IN A 2014 article on Mardi Gras traditions, Charles A. Coulombe wrote:
Our ancestors celebrated [Mardi Gras] to the best of their ability because they kept Lent very strictly: indeed, Jean-Anthelme Brillat-Savarin, the wise author of The Physiology of Taste, tells us what Lent was like in pre-Revolutionary France:
No body breakfasted, and therefore all were more hungry than usual.
All dined as well as possible, but fish and vegetables are soon gone through with. At five o’clock all were furiously hungry, looked at their watches and became enraged, though they were securing their soul’s salvation.
At eight o’clock they had not a good supper, but a collation, a word derived from cloister, because at the end of the day the monks used to assemble to comment on the works of the fathers, after which they were allowed a glass of wine.
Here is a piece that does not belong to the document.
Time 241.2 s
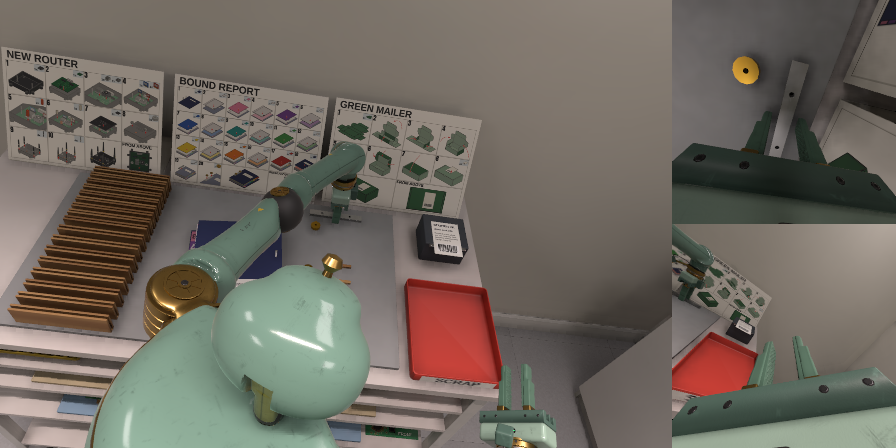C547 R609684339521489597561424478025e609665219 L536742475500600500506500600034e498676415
Neither butter, eggs, nor any thing animal was served at these collations. They had to be satisfied with salads, confitures, and whitemeats, a very unsatisfactory food to such appetites at that time. They went to bed, however, and lived in hope as long as the fast lasted.
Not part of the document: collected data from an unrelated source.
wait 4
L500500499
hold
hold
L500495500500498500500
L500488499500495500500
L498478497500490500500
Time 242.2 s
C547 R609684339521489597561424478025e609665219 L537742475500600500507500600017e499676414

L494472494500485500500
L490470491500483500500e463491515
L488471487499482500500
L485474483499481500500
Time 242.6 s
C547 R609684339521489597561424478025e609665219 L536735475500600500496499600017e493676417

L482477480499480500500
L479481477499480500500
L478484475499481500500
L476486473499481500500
I hope you are planning to enjoy some of your favorite things today, dear reader, (perhaps a triple-stuffed-crust pizza hubcap with extra latex) and then say goodbye to all that until Easter. I personally think that giving up industrial-grade pizza does not count as a form of penance. In fact, I think indulging in it is a form of penance (forty days of Domino’s is the ultimate Lent), but it really depends on what gives you pleasure. Far be it for me to define your sacrifices.